Tuesday 21 May 2019

Dublin and Belfast move up ranking of most expensive cities

Grafton Street in Dublin
Grafton Street in Dublin
Donal O'Donovan

and Donal O'Donovan

Dublin has risen ten places to 51st in the latest rankings of the world's most expensive cities in which to live and work.

Major cities across western Europe have all risen up the rankings of the most expensive locations for expatriates, mainly due to the strengthening of local currencies including the euro against the US dollar.

That's according to a survey by human resources specialists Mercer.

The ranking is designed to help multinational companies and other employers set pay levels for staff working overseas, based on the purchasing power of the US dollar.

Belfast's rank of 120 globally masks the fact that it has 
risen thirty-eight places from 2013.

"European currencies for the most part slightly strengthened against the US dollar, which pushed most western European cities up in the ranking," according to Noel O'Connor, senior consultant for Mercer.

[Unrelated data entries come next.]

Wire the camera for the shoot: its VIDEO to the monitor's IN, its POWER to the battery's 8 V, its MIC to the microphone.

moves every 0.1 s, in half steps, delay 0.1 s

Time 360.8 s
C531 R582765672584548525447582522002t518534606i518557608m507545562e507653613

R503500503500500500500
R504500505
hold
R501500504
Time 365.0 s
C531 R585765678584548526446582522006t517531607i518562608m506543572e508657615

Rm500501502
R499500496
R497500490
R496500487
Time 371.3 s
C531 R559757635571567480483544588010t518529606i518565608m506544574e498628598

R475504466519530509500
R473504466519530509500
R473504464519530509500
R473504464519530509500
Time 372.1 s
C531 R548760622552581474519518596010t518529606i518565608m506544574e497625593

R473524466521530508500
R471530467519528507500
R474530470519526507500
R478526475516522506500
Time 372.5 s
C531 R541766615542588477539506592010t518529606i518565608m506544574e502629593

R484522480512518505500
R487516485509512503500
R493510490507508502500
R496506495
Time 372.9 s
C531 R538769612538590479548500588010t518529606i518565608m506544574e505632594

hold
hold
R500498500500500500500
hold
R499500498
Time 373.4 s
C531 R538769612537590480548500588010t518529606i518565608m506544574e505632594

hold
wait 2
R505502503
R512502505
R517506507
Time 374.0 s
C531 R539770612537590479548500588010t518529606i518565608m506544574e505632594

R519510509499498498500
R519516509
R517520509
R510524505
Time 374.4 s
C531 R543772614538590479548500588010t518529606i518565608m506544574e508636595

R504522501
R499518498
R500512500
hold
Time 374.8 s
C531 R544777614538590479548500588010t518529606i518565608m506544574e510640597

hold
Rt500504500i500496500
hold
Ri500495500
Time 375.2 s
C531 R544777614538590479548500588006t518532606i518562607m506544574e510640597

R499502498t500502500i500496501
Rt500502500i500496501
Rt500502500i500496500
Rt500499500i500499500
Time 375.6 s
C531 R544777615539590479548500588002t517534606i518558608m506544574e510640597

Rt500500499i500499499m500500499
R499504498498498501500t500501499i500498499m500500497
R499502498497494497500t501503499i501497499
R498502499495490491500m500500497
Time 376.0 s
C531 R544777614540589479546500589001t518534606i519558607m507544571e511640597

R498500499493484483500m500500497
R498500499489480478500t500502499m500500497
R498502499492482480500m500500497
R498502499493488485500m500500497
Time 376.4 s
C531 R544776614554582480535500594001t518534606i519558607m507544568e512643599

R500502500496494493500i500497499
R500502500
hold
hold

"There have also been some increases in accommodation costs due to strong demand for rentals, which has also been behind upward movement in rankings for a number of European cities," he added.

"Dublin's move up ten places in the 2014 cost of living survey primarily reflects both of these factors."

Elsewhere in Europe the strength of the Swiss franc means Zurich is the most costly European city on the list, followed by Geneva and Bern.

Outside Switzerland, London, with soaring housing costs and an increasingly strong currency, is the only other western European city among the ten most expensive worldwide.

The high cost of maintaining a safe, western lifestyle in some African centres pushed Luanda in Angola and N'Djamena in Chad to the top two positions in the global ranking. In contrast Karachi, Pakistan, is the world's least expensive city for expatriates.

East Asian cities continue to dominate the rankings with Hong Kong in third place, followed by Singapore.

Closer to home, cities in the United Kingdom and Germany experienced some of this year's biggest surges. Glasgow and Birmingham each jumped 49 and 45 spots up the table respectively; Munich (55) rose 26 places, Frankfurt (59) 24 spots, and Berlin (68) was up 31 places.

Tel Aviv in Israel is the most expensive city in the Middle East for expatriates, far ahead of Beirut (63), Dubai (67), and Abu Dhabi (68).

In Asia, China became relatively more expensive and Japanese cities relatively less so last year.

Australian cities witnessed some of the most dramatic falls in the ranking as the Australian dollar fell against the US dollar - meaning Sydney drops out of the 10 most expensive cities to 26th overall.

The strong US dollar also pushed up costs for those living in the country. New York moved up 8 places to rank at number 16.